A compensação tributária é um importante mecanismo dentro do Direito Tributário brasileiro que permite ao contribuinte quitar obrigações fiscais utilizando créditos previamente constituídos contra o Fisco. Essa ferramenta, prevista na legislação, tem sua relevância amplificada em contextos de insegurança econômica ou de elevada carga tributária, sendo recorrente na atuação da advocacia tributária.
No entanto, alterações legislativas recentes vêm gerando controvérsias quanto à segurança jurídica e efetividade desse direito, suscitando dúvidas sobre a manutenção de garantias constitucionais e a previsibilidade normativa.

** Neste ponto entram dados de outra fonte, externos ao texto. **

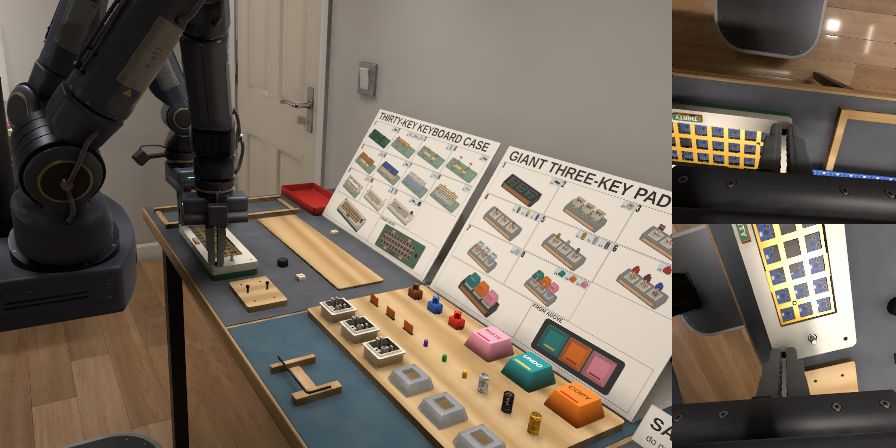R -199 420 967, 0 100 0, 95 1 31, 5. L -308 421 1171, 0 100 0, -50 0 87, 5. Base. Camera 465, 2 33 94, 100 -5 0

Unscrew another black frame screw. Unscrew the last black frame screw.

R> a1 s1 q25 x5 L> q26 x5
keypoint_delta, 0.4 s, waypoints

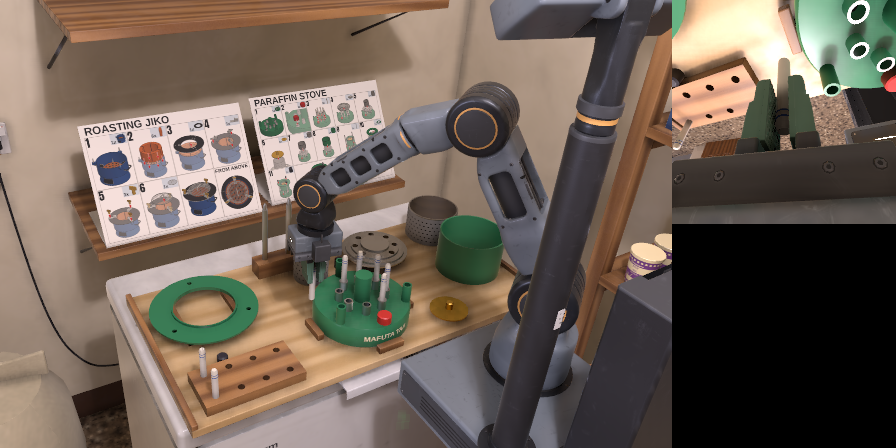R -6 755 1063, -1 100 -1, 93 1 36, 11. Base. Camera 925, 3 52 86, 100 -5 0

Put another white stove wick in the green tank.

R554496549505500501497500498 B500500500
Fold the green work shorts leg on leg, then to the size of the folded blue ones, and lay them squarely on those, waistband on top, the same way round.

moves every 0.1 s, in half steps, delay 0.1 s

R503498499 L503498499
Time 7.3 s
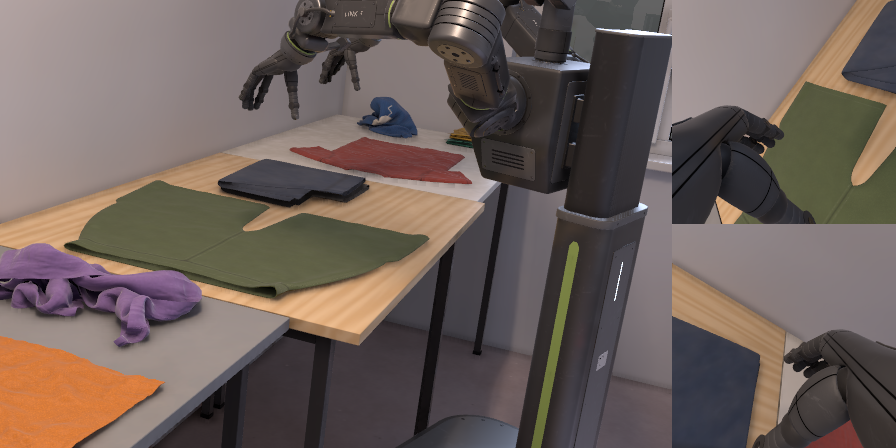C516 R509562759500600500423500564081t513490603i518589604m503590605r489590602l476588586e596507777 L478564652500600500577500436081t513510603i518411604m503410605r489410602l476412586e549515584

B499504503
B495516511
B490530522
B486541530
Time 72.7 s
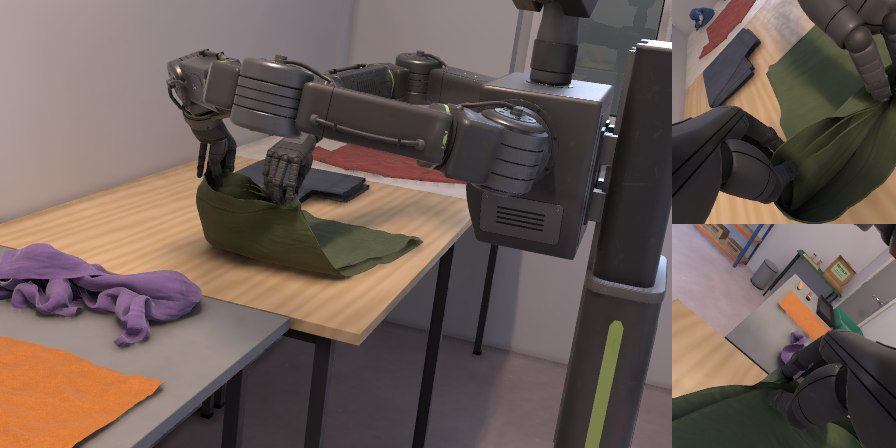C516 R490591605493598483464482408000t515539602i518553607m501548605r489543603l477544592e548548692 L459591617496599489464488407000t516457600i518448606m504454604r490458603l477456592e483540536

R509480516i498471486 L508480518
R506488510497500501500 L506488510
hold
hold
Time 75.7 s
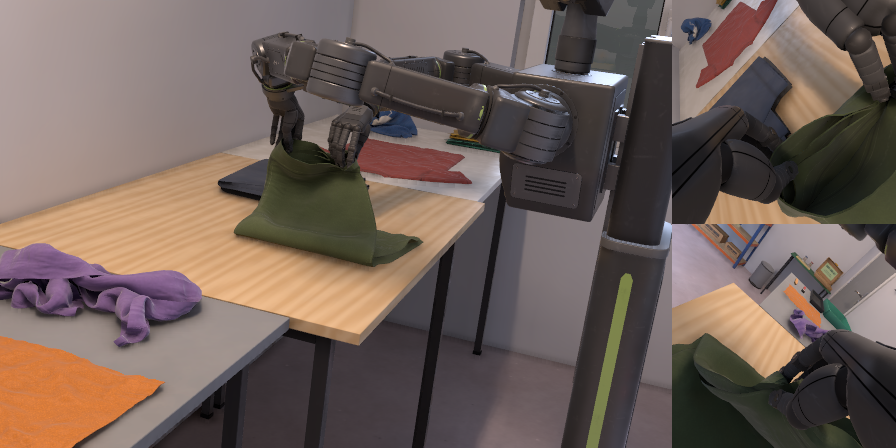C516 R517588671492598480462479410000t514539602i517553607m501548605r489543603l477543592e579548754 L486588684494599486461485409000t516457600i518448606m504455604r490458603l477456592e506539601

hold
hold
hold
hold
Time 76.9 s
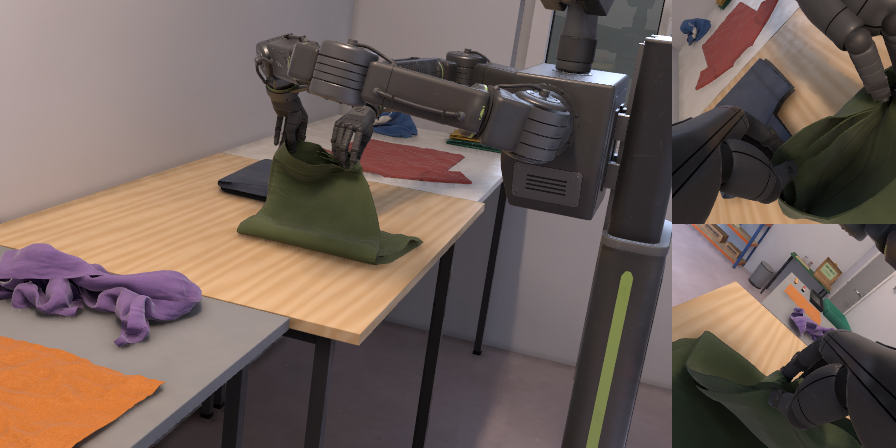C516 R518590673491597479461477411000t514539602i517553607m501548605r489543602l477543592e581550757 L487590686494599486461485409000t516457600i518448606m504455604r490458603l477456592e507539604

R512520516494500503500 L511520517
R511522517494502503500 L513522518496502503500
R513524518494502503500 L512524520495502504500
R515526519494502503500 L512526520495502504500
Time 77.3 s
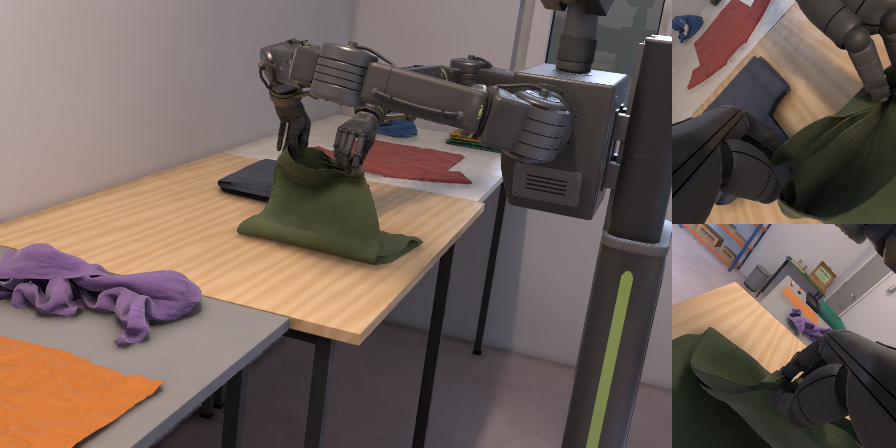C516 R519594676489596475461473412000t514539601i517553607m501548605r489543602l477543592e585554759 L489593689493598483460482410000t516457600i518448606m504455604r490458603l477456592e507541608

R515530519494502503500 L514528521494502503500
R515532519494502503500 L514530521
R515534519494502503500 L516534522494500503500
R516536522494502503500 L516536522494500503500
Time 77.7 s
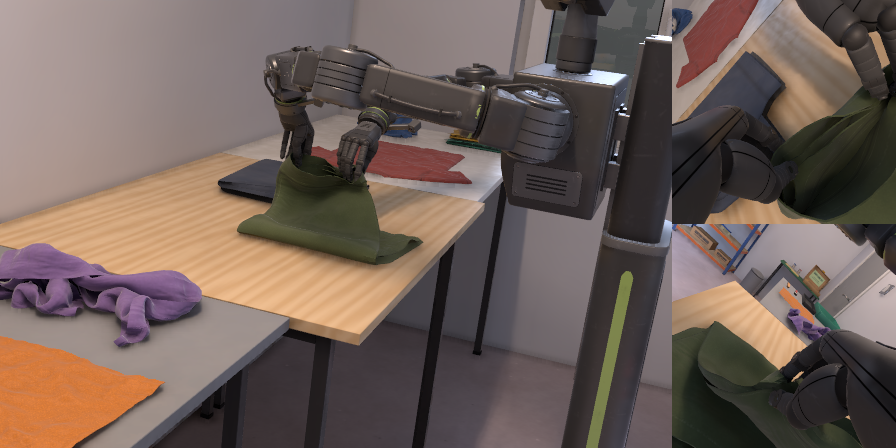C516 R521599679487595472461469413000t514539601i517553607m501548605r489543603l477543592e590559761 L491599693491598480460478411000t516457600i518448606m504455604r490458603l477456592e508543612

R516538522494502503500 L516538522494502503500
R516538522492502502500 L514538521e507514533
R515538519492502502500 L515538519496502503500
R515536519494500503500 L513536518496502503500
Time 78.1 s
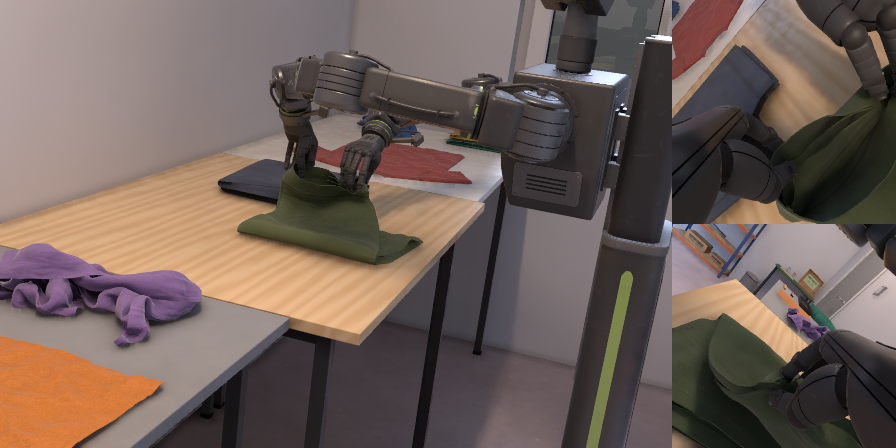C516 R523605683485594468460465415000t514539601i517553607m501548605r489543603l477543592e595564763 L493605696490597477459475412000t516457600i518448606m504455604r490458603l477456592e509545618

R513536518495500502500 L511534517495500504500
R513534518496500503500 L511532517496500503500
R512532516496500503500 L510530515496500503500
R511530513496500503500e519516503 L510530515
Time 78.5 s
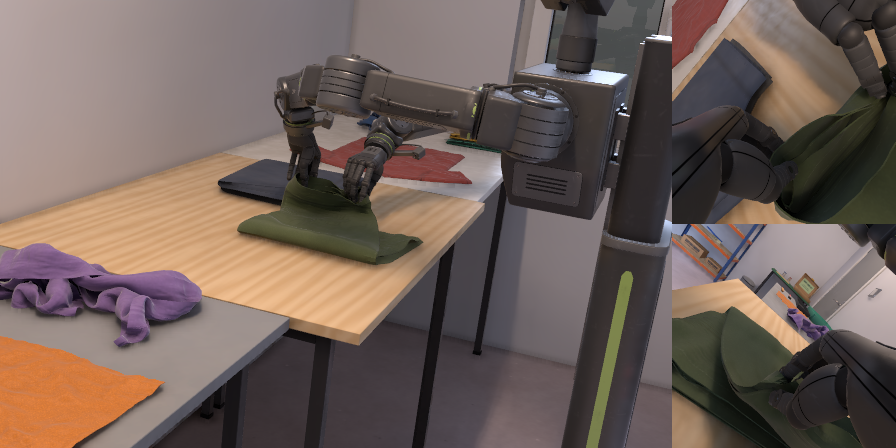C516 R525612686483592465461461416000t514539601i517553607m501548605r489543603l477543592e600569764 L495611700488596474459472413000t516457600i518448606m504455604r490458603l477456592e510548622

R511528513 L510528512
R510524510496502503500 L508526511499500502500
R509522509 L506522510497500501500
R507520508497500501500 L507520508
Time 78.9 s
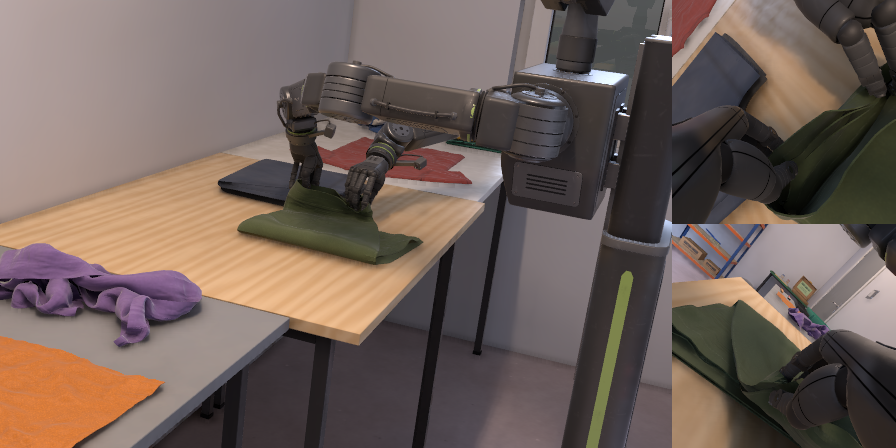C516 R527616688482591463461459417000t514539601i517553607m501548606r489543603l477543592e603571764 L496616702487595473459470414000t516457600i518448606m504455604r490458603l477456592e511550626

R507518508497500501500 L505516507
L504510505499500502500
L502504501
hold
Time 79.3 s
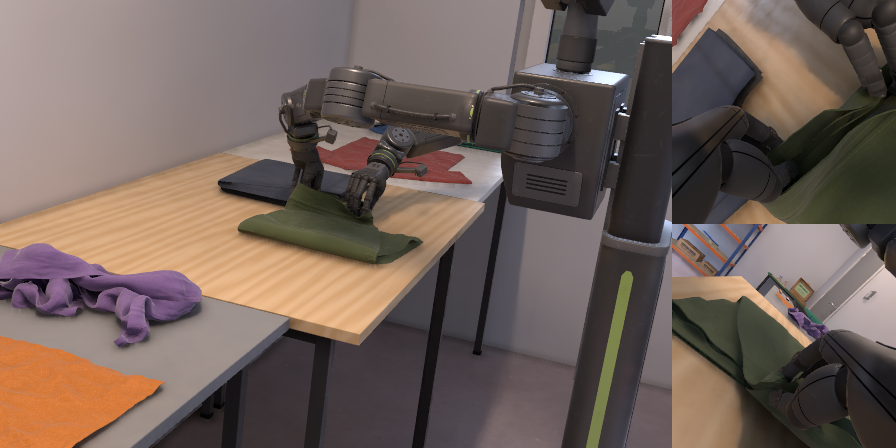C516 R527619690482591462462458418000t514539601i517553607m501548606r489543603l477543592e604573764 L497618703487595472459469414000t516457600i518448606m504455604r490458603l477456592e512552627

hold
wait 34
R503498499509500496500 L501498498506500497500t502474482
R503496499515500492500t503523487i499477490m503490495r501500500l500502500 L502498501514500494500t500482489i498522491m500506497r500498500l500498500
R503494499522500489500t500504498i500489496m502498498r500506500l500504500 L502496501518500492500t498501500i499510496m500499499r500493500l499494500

Neste artigo, exploramos em profundidade o instituto da compensação tributária, seus fundamentos, limites e os impactos jurídicos decorrentes de mudanças normativas relacionadas à matéria.
A compensação tributária está fundamentada, sobretudo, no artigo 170 do Código Tributário Nacional (CTN), que estabelece:
“A lei pode, nas condições e garantias que estipular, ou permitir ao sujeito passivo compensar créditos tributários com créditos líquidos e certos, vencidos e exigíveis, contra a Fazenda Pública.”
Além disso, a Constituição Federal, no inciso XXXVI do artigo 5º, dispõe sobre o respeito ao direito adquirido, ao ato jurídico perfeito e à coisa julgada – princípios que desempenham papel central nos debates contemporâneos sobre o direito à compensação.
Outro dispositivo relevante é o artigo 74 da Lei nº 9.430/1996, que regulamenta a compensação no âmbito da Receita Federal do Brasil e delimita a forma pela qual esses créditos podem ser utilizados. Essa lei também estabeleceu o regime da Declaração de Compensação (Dcomp), instrumento necessário para operacionalização da compensação no âmbito federal.
Para que ocorra a compensação, é necessário que o crédito do contribuinte seja:
– Líquido;
– Certo;
– Vencido;
– Exigível.
Esses requisitos pressupõem a inexistência de controvérsias quanto à existência e ao valor do crédito utilizado. A liquidez e certeza podem decorrer do lançamento tributário ou, em muitos casos, de decisão judicial transitada em julgado que reconheça o direito do contribuinte à restituição ou compensação.
O crédito tributário pode ser constituído de diversas formas, desde valores pagos indevidamente, até saldos negativos de tributos como o IRPJ ou CSLL, e créditos oriundos de incentivos fiscais.
Nos casos em que o crédito do contribuinte decorre de decisão judicial em ação repetitiva de tributos, a jurisprudência reconhece que o contribuinte, após o trânsito em julgado da sentença que reconhece esse direito, pode promover sua compensação. Contudo, ainda se exige, nos termos do artigo 170-A do CTN, que a compensação não se realize antes do trânsito em julgado da decisão:
“É vedada a compensação, mediante o aproveitamento do tributo objeto de contestação judicial pelo sujeito passivo, antes do trânsito em julgado da respectiva decisão judicial.”
Esse artigo foi introduzido pela Lei Complementar nº 104/2001 como forma de racionalizar o trâmite da compensação, mas também é constantemente objeto de debate quanto à sua constitucionalidade à luz da razoabilidade e do direito à efetividade das decisões judiciais.
Ao longo dos últimos anos, a Administração Pública tem regulamentado, por meio de instruções normativas e atos infralegais, novas condições para a efetivação das compensações. Muitos desses atos passam a estabelecer prazos para homologação, critérios adicionais para aceitação dos créditos e até mesmo hipóteses de glosa sumária de pedidos de compensação.
A Instrução Normativa RFB nº 2.055/2021, por exemplo, trouxe novas diretrizes para a compensação declarada em esfera federal. Amplia-se, progressivamente, o controle prévio exercido pelo Fisco sobre os créditos, o que, na prática, prolonga o tempo entre a constituição do crédito e a sua efetiva utilização pelo contribuinte.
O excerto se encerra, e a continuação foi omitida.